Harry Reid? Barack Obama? Nancy Pelosi? Joe Biden? John Murtha?
So much for that failed surge, huh guys?
WASHINGTON (AP) – No matter who is elected president in November, his foreign policy team will have to deal with one of the most frustrating realities in Iraq: the slow pace with which the government in Baghdad operates.
Iraq’s political and military success is considered vital to U.S. interests, whether troops stay or go. And while the Iraqi government has made measurable progress in recent months, the pace at which it’s done so has been achingly slow.

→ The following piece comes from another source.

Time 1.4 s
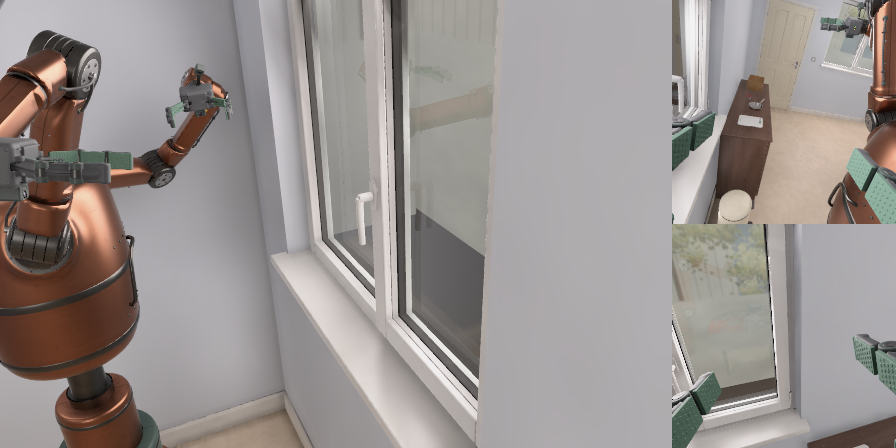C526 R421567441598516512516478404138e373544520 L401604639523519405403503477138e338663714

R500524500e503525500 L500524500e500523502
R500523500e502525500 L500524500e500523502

The White House sees the progress in a particularly positive light, declaring in a new assessment to Congress that Iraq’s efforts on 15 of 18 benchmarks are “satisfactory”—almost twice of what it determined to be the case a year ago. The May 2008 report card, obtained by the Associated Press, determines that only two of the benchmarks—enacting and implementing laws to disarm militias and distribute oil revenues—are unsatisfactory.
In the past 12 months, since the White House released its first formal assessment of Iraq’s military and political progress, Baghdad politicians have reached several new agreements seen as critical to easing sectarian tensions.
They have passed, for example, legislation that grants amnesty for some prisoners and allows former members of Saddam Hussein’s political party to recover lost jobs or pensions. They also determined that provincial elections would be held by Oct. 1.